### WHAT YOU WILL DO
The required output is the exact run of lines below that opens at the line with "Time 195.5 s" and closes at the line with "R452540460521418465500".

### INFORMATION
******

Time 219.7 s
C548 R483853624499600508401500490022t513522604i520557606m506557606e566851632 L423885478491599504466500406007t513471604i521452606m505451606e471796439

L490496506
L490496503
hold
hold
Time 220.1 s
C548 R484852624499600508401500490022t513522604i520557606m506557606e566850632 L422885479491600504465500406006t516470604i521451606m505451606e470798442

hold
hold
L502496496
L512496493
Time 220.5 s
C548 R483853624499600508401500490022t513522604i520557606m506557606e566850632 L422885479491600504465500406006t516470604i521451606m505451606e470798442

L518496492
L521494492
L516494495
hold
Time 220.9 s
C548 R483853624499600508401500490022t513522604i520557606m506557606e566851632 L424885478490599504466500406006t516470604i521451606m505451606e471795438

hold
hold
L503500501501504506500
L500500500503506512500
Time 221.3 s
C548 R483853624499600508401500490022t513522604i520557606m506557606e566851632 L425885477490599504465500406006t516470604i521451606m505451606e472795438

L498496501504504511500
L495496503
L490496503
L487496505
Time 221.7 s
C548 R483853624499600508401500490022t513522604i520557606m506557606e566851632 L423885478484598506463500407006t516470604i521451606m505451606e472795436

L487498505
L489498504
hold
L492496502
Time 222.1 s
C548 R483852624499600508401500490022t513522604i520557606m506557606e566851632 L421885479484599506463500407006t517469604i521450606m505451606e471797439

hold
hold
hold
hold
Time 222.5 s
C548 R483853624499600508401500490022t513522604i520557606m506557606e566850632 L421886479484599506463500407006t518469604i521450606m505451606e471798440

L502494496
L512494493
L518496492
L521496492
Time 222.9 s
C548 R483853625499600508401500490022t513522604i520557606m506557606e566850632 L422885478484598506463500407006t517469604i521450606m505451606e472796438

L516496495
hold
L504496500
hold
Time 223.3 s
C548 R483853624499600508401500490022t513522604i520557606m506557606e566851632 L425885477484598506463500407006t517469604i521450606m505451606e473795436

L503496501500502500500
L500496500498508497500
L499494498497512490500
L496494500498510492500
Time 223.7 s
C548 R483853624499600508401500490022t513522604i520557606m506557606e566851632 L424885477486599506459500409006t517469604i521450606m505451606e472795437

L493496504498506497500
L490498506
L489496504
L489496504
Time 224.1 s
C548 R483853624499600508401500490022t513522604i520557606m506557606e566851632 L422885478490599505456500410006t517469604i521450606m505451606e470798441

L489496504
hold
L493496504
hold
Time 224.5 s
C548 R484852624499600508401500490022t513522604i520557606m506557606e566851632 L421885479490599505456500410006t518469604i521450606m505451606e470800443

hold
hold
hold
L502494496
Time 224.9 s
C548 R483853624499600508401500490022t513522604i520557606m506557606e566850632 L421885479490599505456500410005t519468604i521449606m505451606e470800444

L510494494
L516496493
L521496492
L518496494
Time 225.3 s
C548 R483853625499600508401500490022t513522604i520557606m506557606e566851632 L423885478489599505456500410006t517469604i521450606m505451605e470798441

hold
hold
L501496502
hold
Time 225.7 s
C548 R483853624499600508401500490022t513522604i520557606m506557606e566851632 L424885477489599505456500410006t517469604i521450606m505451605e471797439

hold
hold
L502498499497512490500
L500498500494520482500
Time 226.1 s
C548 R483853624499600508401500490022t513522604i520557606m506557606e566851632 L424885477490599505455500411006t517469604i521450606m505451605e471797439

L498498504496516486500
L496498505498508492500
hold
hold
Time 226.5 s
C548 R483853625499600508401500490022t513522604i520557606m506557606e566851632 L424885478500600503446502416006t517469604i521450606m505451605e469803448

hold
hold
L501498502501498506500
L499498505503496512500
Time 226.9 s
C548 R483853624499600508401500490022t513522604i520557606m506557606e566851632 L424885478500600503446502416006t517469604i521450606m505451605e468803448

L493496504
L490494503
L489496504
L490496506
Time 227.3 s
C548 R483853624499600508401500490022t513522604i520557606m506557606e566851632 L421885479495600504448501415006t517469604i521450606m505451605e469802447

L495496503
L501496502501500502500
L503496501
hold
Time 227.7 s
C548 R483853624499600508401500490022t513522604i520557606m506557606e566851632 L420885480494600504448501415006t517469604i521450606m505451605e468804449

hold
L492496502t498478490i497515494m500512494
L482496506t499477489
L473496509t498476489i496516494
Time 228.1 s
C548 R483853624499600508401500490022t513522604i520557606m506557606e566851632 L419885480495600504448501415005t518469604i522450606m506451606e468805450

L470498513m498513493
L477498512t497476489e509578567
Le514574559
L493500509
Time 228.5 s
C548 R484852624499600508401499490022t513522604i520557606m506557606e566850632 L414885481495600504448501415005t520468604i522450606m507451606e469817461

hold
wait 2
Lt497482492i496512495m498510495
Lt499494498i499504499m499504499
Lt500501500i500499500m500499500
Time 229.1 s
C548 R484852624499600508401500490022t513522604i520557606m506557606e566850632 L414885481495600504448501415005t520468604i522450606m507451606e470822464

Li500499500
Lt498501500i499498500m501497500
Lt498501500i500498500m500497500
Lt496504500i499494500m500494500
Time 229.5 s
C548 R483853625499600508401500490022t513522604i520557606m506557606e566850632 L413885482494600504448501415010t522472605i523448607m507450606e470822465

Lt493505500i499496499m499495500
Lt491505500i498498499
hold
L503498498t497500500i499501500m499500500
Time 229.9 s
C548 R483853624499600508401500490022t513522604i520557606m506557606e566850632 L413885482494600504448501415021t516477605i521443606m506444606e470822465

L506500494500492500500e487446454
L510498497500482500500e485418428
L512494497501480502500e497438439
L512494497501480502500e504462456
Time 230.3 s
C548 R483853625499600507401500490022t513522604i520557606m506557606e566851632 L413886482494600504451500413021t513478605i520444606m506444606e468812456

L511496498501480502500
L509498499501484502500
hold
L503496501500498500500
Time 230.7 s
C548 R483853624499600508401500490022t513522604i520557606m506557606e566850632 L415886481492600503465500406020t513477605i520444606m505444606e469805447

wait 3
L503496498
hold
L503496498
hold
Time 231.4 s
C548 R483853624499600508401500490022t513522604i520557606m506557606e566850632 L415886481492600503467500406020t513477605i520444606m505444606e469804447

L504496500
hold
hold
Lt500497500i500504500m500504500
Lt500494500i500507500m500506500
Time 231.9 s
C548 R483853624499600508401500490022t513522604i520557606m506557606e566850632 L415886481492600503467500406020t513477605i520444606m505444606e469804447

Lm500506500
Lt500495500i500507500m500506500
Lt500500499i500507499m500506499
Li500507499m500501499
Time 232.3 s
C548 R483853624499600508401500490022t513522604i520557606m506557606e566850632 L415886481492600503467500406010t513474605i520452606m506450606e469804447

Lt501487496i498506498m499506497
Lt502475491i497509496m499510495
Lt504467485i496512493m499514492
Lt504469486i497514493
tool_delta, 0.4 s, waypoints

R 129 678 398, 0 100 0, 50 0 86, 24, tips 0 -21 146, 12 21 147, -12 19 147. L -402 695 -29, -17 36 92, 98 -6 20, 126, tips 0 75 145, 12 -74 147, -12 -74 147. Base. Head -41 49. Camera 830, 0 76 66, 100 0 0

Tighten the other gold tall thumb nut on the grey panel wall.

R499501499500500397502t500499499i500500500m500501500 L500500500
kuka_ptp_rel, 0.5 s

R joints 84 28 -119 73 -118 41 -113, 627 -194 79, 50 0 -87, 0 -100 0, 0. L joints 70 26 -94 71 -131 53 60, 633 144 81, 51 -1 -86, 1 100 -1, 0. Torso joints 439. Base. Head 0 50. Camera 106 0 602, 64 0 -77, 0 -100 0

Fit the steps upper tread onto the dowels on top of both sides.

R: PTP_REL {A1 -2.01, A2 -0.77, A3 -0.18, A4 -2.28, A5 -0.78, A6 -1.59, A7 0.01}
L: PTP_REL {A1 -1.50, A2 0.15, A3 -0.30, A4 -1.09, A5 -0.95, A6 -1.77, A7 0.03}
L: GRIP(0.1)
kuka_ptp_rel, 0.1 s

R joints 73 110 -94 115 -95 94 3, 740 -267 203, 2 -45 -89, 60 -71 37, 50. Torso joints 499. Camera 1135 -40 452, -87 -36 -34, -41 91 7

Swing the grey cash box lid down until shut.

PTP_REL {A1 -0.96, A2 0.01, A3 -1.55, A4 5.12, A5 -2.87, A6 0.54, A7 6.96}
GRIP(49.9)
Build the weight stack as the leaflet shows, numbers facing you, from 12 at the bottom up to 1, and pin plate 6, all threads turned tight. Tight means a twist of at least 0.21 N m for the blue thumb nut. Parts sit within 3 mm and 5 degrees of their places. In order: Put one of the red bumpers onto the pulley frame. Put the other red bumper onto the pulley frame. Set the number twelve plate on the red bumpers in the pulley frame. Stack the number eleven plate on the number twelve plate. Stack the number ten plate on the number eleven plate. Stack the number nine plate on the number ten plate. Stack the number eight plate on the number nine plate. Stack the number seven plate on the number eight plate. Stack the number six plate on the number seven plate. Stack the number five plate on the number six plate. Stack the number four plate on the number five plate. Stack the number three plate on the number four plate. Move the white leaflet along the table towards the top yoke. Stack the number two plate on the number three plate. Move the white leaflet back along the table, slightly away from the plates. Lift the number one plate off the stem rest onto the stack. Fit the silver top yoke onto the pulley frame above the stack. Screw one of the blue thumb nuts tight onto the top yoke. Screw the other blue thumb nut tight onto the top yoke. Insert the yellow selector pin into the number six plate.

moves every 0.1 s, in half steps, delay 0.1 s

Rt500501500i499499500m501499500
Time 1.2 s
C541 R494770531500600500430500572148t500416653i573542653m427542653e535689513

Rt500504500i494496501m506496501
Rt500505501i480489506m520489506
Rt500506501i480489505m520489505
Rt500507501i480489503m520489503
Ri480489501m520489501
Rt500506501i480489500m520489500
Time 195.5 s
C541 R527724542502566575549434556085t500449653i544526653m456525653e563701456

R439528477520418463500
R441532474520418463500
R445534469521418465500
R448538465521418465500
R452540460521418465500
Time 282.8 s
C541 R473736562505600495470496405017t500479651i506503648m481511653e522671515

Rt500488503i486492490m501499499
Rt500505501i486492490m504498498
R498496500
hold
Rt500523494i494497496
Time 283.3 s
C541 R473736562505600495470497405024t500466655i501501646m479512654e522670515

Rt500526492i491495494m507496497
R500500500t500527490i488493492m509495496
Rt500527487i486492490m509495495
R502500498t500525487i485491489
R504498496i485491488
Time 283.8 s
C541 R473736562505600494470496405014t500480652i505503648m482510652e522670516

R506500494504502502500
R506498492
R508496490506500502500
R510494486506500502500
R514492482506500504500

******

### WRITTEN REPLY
Time 195.5 s
C541 R527724542502566575549434556085t500449653i544526653m456525653e563701456

R439528477520418463500
R441532474520418463500
R445534469521418465500
R448538465521418465500
R452540460521418465500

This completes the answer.